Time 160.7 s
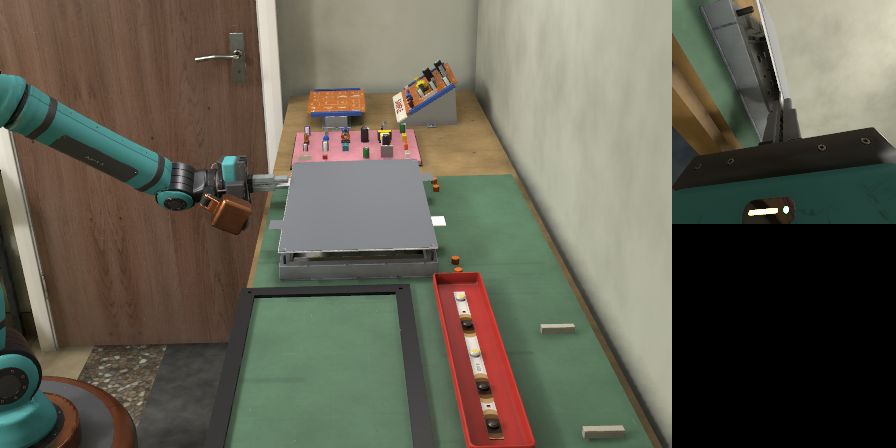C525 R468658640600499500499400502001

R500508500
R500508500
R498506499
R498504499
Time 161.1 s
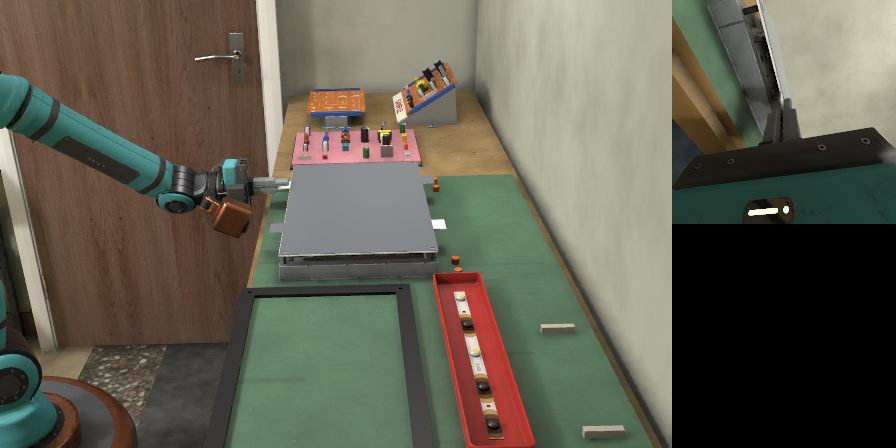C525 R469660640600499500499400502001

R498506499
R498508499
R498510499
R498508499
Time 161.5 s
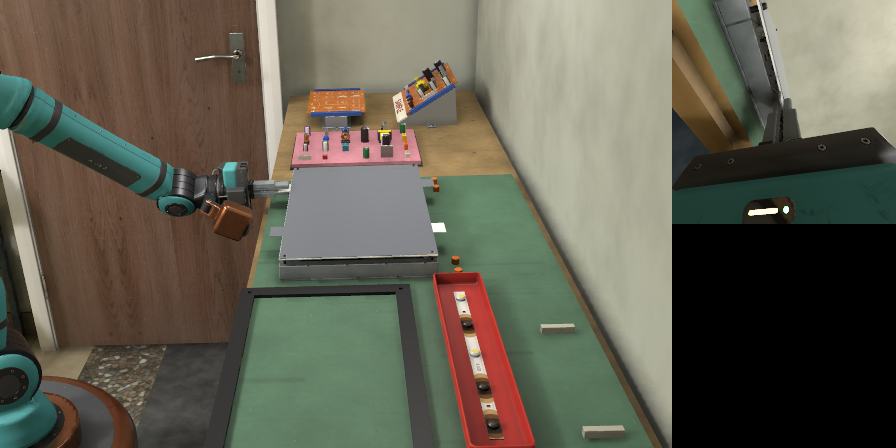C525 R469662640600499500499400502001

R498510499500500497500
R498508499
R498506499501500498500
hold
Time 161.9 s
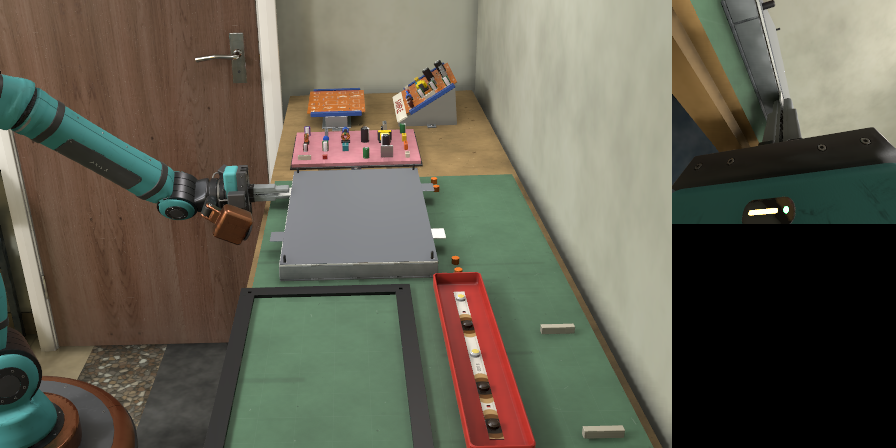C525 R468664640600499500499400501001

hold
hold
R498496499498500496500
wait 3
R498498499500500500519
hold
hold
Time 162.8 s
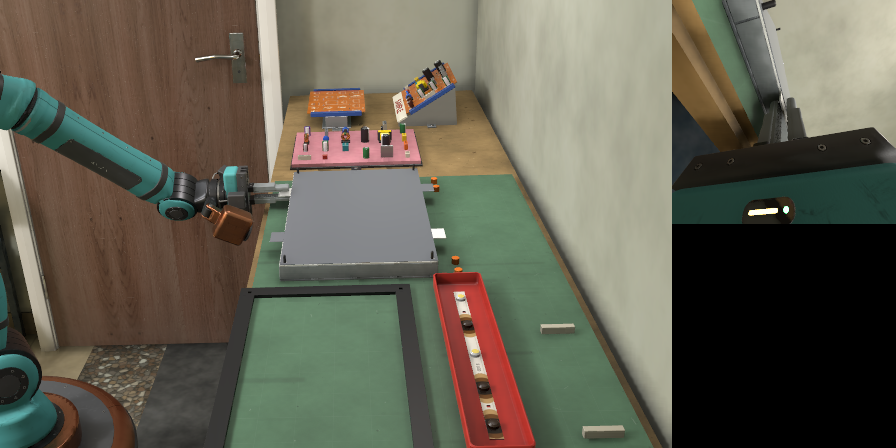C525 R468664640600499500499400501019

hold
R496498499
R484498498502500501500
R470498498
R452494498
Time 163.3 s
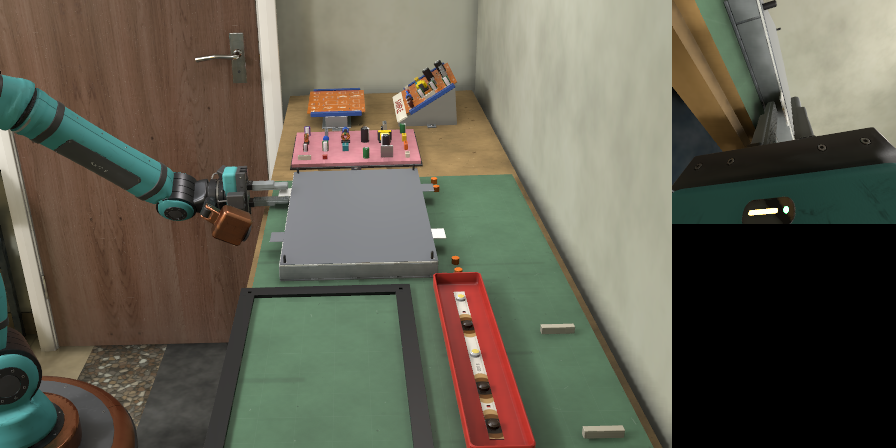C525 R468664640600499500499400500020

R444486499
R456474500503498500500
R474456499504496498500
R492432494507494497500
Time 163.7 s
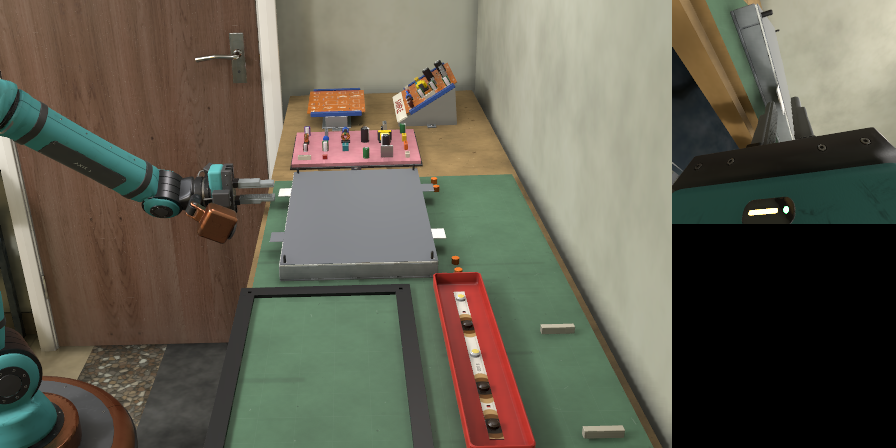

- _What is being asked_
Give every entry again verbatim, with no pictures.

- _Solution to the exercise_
Time 160.7 s
C525 R468658640600499500499400502001

R500508500
R500508500
R498506499
R498504499
Time 161.1 s
C525 R469660640600499500499400502001

R498506499
R498508499
R498510499
R498508499
Time 161.5 s
C525 R469662640600499500499400502001

R498510499500500497500
R498508499
R498506499501500498500
hold
Time 161.9 s
C525 R468664640600499500499400501001

hold
hold
R498496499498500496500
wait 3
R498498499500500500519
hold
hold
Time 162.8 s
C525 R468664640600499500499400501019

hold
R496498499
R484498498502500501500
R470498498
R452494498
Time 163.3 s
C525 R468664640600499500499400500020

R444486499
R456474500503498500500
R474456499504496498500
R492432494507494497500
Time 163.7 s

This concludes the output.